I hate the indifferent, also because I am annoyed by their whining as eternal innocents. i ask each of them how he carries out the role that life ordained him and daily imposes on him, what ha has and especially has not done. And I feel like I can be relentless and not have to waste my pity, nor share my tears with them. ... I live, I am a partisan. Therefore I hate whoever does not take sides. I hate the indifferent.

("Indifferenti" in CF, pp. 14-15, Santucci p. 61)

Perhaps there is a degenerated understanding of politics among journalists - an understanding we can trace in the media coverage of political parties, as noted in "Gramsci and the Mass Party", as well as in their naïve ideas about their own "objective" position.

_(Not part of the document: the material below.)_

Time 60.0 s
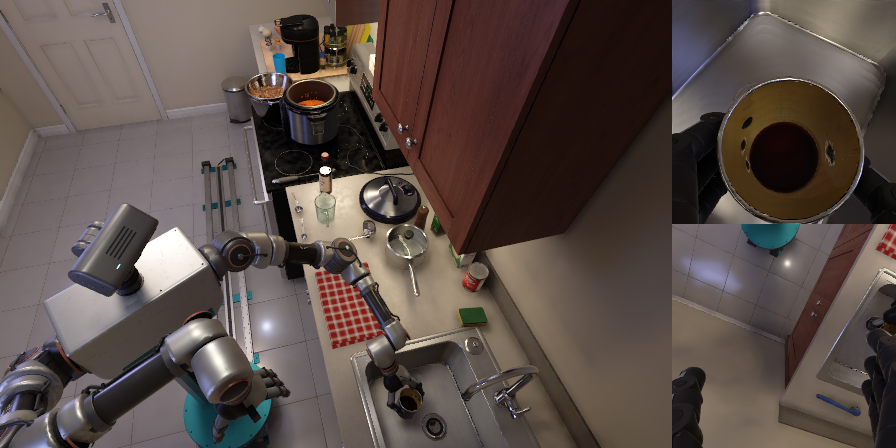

But perhaps we can also trace this back to a limited understanding of the basics of rational thinking, as mentioned in relation to the logical fallacy of "dualism" and as I have elaborated in a longer piece about the "unscientific balance" of mass media (Uvitenskapelig balanse, Klassekampen 21/9 2012 (in Norwegian only)).

Gramsci, on the other hand, was early in pointing out possible fallacies of thinking (as shown in "Gramsci and Scientific Method"), and he was equally rigorous in warning against the possible misuse of his own journalistic texts. Santucci points out how Gramsci "was against the idea of collecting his articles into volumes because they would have given the false appearance of an internal coherence expected in a book, instead of preserving the provisional and contingent characteristics of their original publication."

As Santucci’s points out, Gramsci’s articles were "written for the day", and drawing general assessments from individual texts, may quickly lead to erroneous interpretations. (Santucci p. 44 - 45) The same should of course be kept in mind reading other thinkers. There are more than a few examples of misuse and strategic quoting from Marxist thinkers, be it from critics on the right trying to put this or that figure in a less than fortunate light, or from internal bickering by someone on the left wit the erroneous belief that it would strengthen his political line having his ideas spoken by Marx, Lenin (or Gramsci) (Your logical fallacy is: Appeal to authority).

So how to conclude?
1) Everybody has an opinion, if only in the sense Gramsci claims "everybody is a philosopher" (se quote in "Gramsci, Language and Understanding") (Santucci p. 141). So be honest about it - to yourself and to others - even if you are a journalist.
2) Don't quote out of context (even if you aren't a journalist), and brush up on your logical fallacies, or you might just stumble into one, whether you are a journalist, or just a philosopher like the rest of us.